In order to confirm the efficacy of the nucleic acid molecule prepared in Example 1, it was observed whether it could increase the production of neutralizing antibodies by memory T cells as a type of cellular immune response. The plaque reduction neutralizing titer (PRNT) assay is a widely accepted approach to measure the viral neutralizing and protective antibodies against viruses and to evaluate the immunogenicity of vaccines.

In addition, among the nucleic acid molecules prepared in Example 1, the effect on the nucleic acid molecule prepared in Example 1-3-1 was confirmed. The entire SARS-CoV-2 virus spike protein (SEQ ID NO: 21), which has both yeast codons and human codons, was used as the antigen.
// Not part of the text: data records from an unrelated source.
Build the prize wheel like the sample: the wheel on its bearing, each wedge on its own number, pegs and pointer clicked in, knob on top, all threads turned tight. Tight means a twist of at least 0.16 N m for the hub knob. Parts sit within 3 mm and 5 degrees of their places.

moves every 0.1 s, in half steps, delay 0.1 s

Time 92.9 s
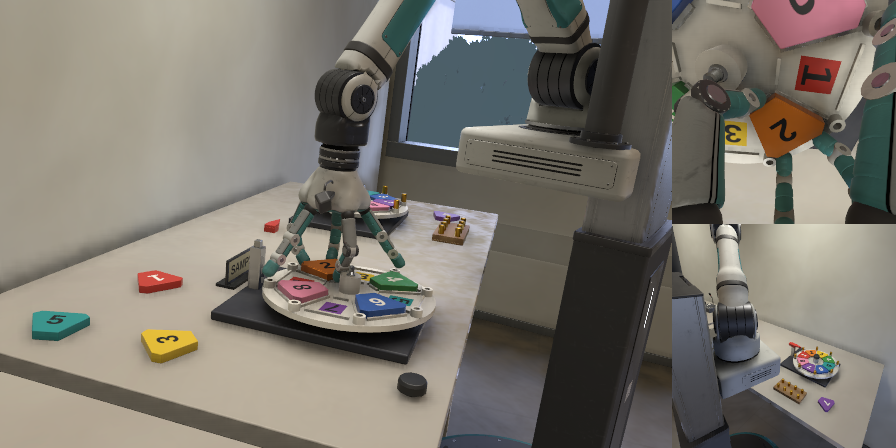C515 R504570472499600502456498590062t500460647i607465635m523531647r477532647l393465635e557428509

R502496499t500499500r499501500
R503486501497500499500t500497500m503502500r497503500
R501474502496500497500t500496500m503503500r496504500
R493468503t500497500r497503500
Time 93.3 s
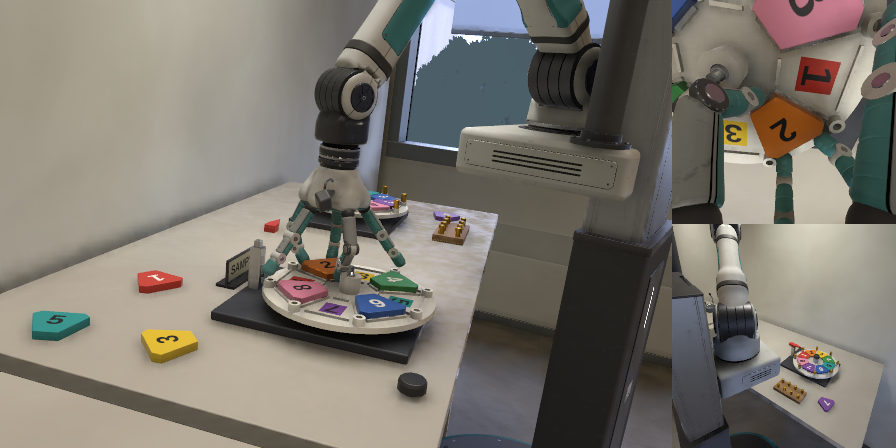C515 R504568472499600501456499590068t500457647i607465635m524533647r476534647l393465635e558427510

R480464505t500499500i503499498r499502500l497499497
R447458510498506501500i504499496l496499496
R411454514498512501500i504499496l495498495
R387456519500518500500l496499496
The signal peptide optimized with yeast codons and derived from IgE (SEQ ID NO: 4) was used. The effect on nucleic acid molecules prepared using this method was confirmed.

Specifically, SARS-CoV-2 virus (NCCP 43326, S-type) at a concentration of 4.5×10² PFU/ml was added to the serum isolated from mice immunized according to Example 2-2 and cultured for 1 hour. Thereafter, the serum-virus culture was added to Vero E6 cells (ATCC, catalog number CRL-1586) and incubated for 1 hour to infect the cells with the virus. Then, a PRNT analysis assay was performed according to a method known in the art. PRNT titers were calculated using the Karber method and expressed as neutralizing dose ND₅₀ (log₁₀ ND₅₀=m−Δ(Σ−0.5), where m represents the log₁₀ of the highest dilution, A represents the log₁₀ of the dilution factor, and Y represents the sum of the average number of plaques produced by virus-serum inoculum/the average number of plaques produced by virus controls).

	TABLE 9
		Titer after	Titer after
	Dose	1st inoculation	2nd inoculation

	1	<10	20
	μg/individual	10	20
		10	80
		<10	80
		<10	20
		10	80
	5	<10	>2560
	μg/individual	10	80
		10	>2560
		10	>2560
		10	>2560
		10	>2560
	10	10	>2560
	μg/individual	10	1280
		10	640
		<40	>2560
		10	1280
		160	>2560
	PBS	10	10
		<10	10
		20	10
		10	<10
		<20	10
		10	10

As a result, as can be seen in Table 9, when the nucleic acid molecule is inoculated into mice, the amount of neutralizing antibodies produced was similar to that of the control group after the first inoculation. However, after the second inoculation, the amount of neutralizing antibodies produced was significantly higher. This effect was confirmed to be particularly excellent when 5 or 10 ag per subject was administered.

The above results show that the nucleic acid molecule composed of mRNA-LNP agent can efficiently generate neutralizing antibodies against the SARS-CoV-2 virus spike protein, thereby preventing, improving or treating SARS-CoV-2 virus infection.